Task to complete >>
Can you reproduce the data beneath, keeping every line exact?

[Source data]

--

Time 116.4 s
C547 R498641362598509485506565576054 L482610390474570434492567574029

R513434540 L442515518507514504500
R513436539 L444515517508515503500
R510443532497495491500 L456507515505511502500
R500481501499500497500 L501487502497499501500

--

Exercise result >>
Time 116.4 s
C547 R498641362598509485506565576054 L482610390474570434492567574029

R513434540 L442515518507514504500
R513436539 L444515517508515503500
R510443532497495491500 L456507515505511502500
R500481501499500497500 L501487502497499501500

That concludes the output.